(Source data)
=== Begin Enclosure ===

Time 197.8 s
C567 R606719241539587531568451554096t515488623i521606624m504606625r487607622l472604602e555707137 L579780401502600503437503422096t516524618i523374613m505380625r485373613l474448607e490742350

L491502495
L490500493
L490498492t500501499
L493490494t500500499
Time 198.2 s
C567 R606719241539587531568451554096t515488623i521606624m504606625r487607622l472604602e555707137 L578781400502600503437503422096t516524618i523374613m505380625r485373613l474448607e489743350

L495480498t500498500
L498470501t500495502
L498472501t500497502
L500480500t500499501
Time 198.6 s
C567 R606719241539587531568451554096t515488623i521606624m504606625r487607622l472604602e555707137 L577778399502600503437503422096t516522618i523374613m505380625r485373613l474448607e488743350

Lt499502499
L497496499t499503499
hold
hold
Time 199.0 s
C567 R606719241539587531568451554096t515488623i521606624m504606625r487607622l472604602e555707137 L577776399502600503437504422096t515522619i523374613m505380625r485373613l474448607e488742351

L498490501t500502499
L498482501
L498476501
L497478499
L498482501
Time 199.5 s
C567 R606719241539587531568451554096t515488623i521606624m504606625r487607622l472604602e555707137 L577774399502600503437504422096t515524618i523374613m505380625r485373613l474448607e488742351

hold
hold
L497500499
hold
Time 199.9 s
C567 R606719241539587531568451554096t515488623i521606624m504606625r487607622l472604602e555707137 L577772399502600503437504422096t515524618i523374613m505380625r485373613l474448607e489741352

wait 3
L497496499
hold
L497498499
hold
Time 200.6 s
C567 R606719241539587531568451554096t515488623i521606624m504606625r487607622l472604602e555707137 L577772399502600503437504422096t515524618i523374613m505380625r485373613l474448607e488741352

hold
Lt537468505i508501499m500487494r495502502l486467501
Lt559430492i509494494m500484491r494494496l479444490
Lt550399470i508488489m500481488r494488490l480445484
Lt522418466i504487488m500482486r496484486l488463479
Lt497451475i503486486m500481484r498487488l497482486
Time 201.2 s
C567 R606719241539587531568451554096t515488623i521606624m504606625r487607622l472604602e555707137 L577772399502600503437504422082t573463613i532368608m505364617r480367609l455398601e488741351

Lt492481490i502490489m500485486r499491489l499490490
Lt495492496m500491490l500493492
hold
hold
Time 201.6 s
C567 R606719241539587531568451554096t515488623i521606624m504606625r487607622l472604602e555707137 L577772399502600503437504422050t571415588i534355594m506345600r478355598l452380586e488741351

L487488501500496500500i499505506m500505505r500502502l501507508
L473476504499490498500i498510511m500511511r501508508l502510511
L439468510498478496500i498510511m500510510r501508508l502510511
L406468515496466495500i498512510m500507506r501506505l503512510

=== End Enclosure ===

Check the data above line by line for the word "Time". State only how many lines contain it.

9